This Week Brings All Your Favorites, Including:
- Winter Kills
- Pink Flamingos
- …and many more!
Thanks to chart-toppers Miller and scb0212 for contributing this week. Send articles throughout the next week to ploughmanplods [at] gmail, post articles from the past week below for discussion and Have a Happy Friday!
James Grey writes a touching, personal eulogy of William Friedkin for The Hollywood Reporter:
As the years passed, he spoke of his mortality with greater frequency yet without a trace of self-pity. He seemed at peace, and his view of time’s relentless melt had the air of acceptance about it. He was famously confident — many said arrogant — but with me, he often seemed willing to discount his own contributions, calling his work a “quick lunch” compared with the “gourmet dinner” of the directors he admired. He tended to dismiss himself as a mere craftsman, but maybe that’s why he was an artist.
His sensationalism was based on the desire to get a reaction. One of the most memorable violent screenings I can remember was the first time I saw Bug. The Brazilian distributor released it under the very silly title Possessed and dumped it only on malls in more working-class areas, so there I went to catch it on a Sunday afternoon in a theater full of teenagers and couples ready to watch a horror movie “from the director of The Exorcist”, it was a predictable disaster, the contentious atmosphere as palpable as the movie’s malaise. Somehow I suspect Friedkin would approve, a strong reaction, even a negative one beats a dead theater.
Scott Tobias celebrates cult paranoia thriller Winter Kills at The Reveal on the occasion of a 35mm re-release:
Watching it now is a revelation, like finding some missing piece that unifies two decades’ worth of American political films. To paraphrase another Bridges movie, it’s a rug that really ties the room together. Condon had written the novel The Manchurian Candidate in 1959, adapted into the John Frankenheimer classic three years later, and there’s a strong connection here about the president as a puppet who’s intended to express the will of a wealthy, sinister parent.
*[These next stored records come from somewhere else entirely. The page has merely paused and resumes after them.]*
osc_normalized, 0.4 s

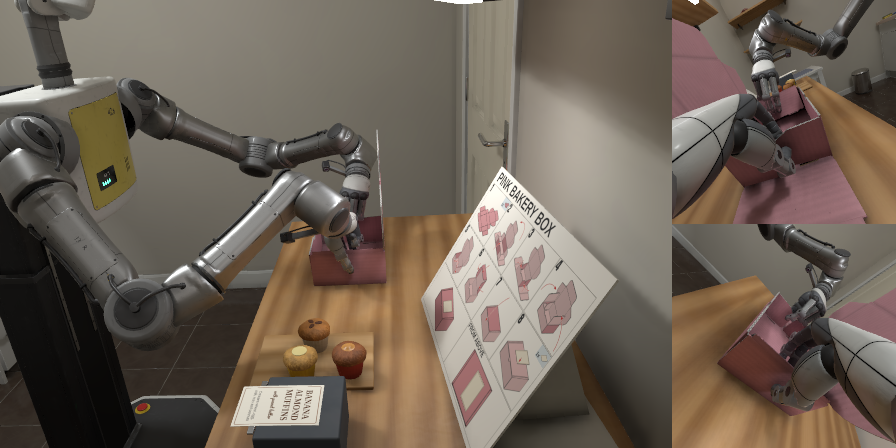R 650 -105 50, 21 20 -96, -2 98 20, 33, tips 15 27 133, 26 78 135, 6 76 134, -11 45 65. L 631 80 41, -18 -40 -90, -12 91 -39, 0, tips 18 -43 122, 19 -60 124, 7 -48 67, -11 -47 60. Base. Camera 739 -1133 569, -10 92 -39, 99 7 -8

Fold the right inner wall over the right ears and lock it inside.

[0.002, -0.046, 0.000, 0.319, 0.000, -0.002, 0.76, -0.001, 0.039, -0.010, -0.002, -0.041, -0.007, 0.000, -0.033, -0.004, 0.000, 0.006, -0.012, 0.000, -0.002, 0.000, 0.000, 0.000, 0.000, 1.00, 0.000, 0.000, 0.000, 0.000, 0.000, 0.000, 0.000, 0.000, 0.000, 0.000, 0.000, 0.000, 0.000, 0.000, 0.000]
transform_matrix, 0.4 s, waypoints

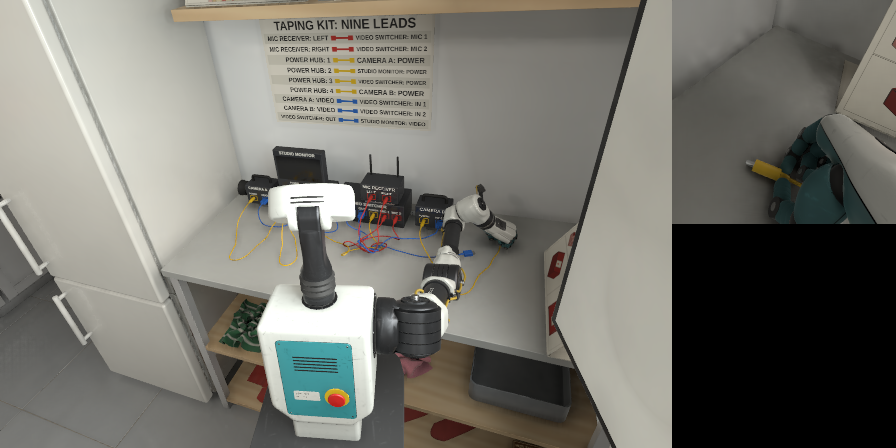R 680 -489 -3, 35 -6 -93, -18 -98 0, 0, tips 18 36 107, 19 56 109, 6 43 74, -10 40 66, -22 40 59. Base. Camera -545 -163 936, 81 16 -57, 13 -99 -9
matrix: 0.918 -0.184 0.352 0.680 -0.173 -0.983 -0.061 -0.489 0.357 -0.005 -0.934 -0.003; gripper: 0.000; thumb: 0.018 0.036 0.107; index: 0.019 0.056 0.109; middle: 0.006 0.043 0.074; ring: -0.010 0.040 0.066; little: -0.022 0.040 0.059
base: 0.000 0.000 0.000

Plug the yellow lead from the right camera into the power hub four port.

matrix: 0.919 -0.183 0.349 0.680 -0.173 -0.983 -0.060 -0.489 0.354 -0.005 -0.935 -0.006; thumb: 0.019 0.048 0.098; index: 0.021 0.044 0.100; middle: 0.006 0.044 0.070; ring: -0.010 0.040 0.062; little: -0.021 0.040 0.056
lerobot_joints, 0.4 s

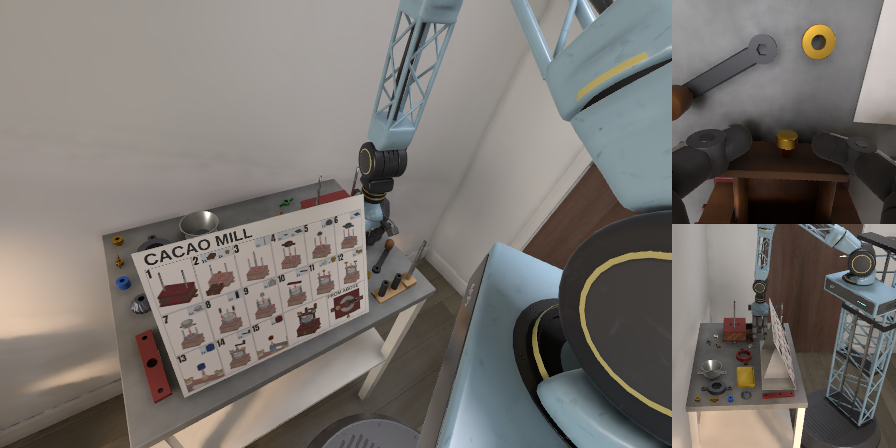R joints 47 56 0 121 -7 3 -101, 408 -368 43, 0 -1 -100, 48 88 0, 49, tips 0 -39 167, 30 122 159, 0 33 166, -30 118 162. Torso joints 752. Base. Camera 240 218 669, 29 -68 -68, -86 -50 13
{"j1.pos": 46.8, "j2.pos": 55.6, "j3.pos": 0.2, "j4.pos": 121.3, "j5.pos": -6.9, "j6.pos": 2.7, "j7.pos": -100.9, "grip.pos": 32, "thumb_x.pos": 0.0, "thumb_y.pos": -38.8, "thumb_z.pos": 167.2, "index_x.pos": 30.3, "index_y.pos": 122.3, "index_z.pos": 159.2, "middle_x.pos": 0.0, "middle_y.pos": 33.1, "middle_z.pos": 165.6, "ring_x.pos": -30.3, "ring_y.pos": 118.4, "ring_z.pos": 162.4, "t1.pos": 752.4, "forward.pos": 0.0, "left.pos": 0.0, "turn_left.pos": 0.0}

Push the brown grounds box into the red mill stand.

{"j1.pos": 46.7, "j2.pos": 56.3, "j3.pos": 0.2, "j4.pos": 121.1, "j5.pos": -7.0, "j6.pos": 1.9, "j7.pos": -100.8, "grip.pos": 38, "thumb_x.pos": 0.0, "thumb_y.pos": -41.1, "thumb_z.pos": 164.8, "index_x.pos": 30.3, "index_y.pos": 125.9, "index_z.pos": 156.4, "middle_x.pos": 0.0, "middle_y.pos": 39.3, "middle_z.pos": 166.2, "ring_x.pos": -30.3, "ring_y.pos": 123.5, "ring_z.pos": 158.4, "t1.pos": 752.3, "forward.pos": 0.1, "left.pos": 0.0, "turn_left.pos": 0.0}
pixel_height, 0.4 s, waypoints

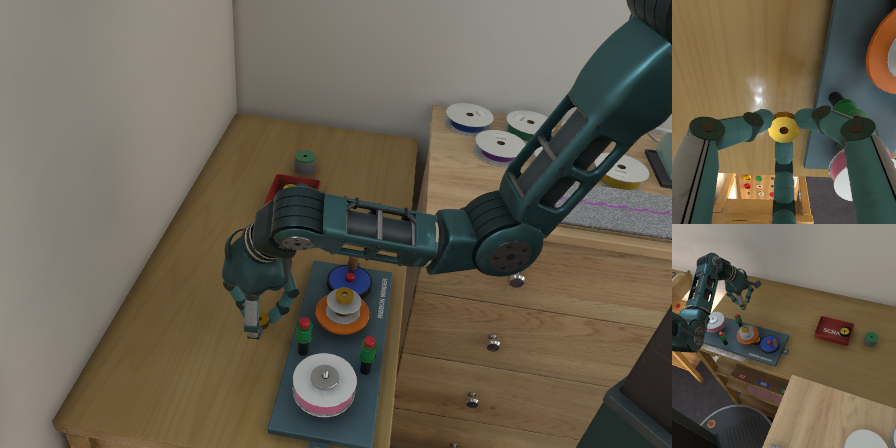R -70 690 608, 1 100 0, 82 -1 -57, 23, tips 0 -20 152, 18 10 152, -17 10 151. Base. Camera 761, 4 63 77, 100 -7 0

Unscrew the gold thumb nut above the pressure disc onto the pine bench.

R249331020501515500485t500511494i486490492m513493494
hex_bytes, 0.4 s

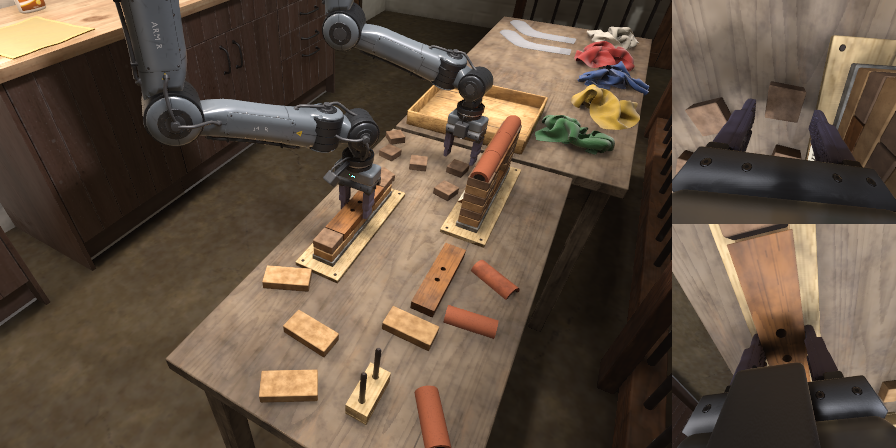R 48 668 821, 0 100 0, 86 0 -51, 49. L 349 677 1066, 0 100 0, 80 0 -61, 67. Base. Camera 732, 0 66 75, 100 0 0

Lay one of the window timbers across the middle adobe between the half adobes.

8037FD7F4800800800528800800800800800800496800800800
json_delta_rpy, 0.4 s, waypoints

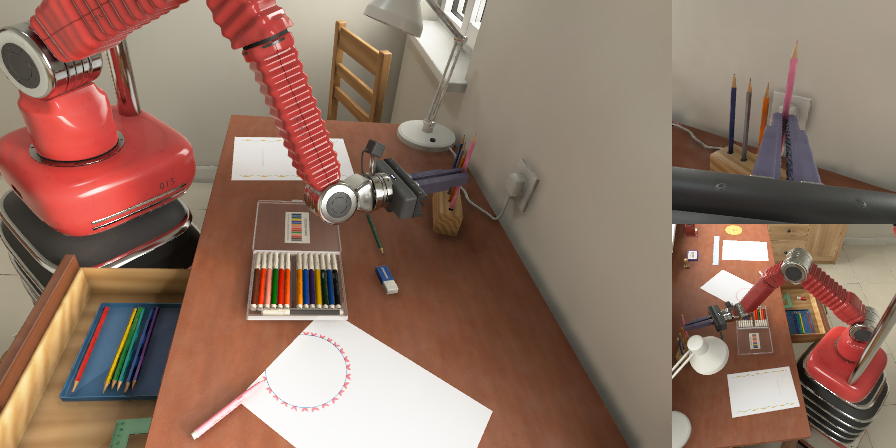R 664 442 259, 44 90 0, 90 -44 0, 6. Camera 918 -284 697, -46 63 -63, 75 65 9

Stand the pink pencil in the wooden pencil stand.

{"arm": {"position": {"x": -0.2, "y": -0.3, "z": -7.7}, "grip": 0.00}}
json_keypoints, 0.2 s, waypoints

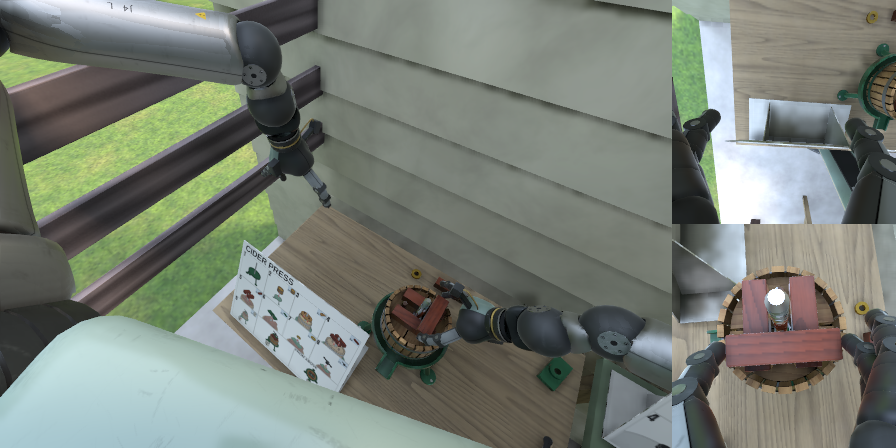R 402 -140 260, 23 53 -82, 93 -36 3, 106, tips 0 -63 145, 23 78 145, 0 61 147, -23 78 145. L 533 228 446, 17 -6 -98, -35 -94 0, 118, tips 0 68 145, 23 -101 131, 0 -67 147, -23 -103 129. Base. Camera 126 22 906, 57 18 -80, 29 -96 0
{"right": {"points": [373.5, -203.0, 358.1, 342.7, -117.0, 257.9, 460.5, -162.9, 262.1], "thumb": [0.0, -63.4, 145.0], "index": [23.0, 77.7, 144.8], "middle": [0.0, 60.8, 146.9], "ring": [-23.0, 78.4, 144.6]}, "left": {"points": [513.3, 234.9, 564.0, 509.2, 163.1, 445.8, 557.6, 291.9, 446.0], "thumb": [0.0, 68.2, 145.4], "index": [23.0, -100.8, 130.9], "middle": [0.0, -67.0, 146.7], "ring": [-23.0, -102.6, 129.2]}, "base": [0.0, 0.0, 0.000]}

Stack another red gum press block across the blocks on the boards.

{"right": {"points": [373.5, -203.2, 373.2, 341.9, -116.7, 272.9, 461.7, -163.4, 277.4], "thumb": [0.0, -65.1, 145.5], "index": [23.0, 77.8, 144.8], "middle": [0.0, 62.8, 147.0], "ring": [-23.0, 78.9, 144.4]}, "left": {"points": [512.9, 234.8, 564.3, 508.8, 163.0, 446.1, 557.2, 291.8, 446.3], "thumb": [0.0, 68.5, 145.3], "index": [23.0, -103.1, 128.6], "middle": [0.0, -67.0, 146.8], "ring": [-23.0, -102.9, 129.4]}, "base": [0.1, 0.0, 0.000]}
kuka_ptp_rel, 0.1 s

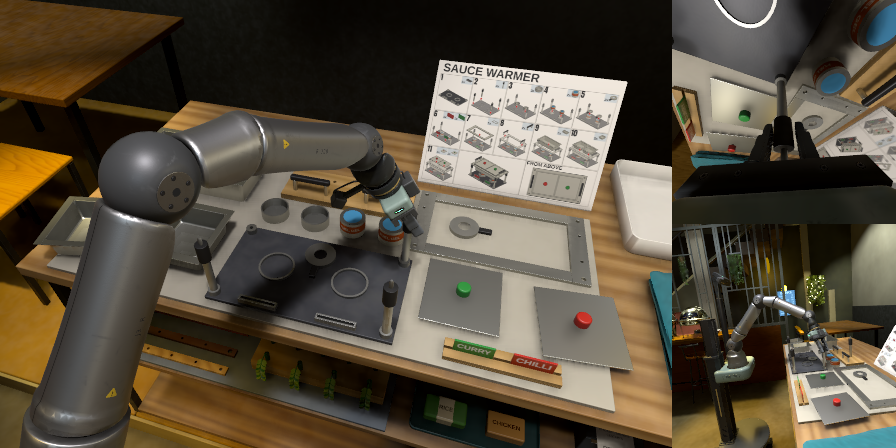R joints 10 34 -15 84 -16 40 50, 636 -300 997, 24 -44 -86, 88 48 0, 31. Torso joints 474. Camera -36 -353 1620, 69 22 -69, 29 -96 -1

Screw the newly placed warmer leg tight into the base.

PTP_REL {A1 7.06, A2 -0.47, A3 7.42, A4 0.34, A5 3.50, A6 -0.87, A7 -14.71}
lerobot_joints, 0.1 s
A host of other films spring to mind, chiefly 1974’s The Parallax View, the greatest of ’70s paranoid thrillers, also about a politician gunned down by a shadowy organization, and Ivan Passer’s 1981 cult noir Cutter’s Way, also starring Bridges, which has a similar shaggy-dog quality. (As it happens, Richert worked with Passer on the scripts for two of his ‘70s comedies, Law and Disorder and Crime and Passion.)
Jeffrey Webb reports on John Sayles’s Matewan from the perspective of the region where the real-life incident happened for Bright Wall/Dark Room:
Visually at times, Matewan resembles a documentary with its use of natural lighting, and the way in which cinematographer Haskell Wexler frames many of his shots. An early tracking shot following a handcar as it passes a row of miners’ shanties looks practically like old newsreel footage. A muted color palette gives the film a faded quality appropriate for both conveying the past and for mirroring the darkness that comes with digging coal underground. The only instance of red just might be when the bloodshed comes. In these moments, Wexler’s camera doesn’t cut away from the violence. To do so would be pulling punches, and Matewan pulls no punches.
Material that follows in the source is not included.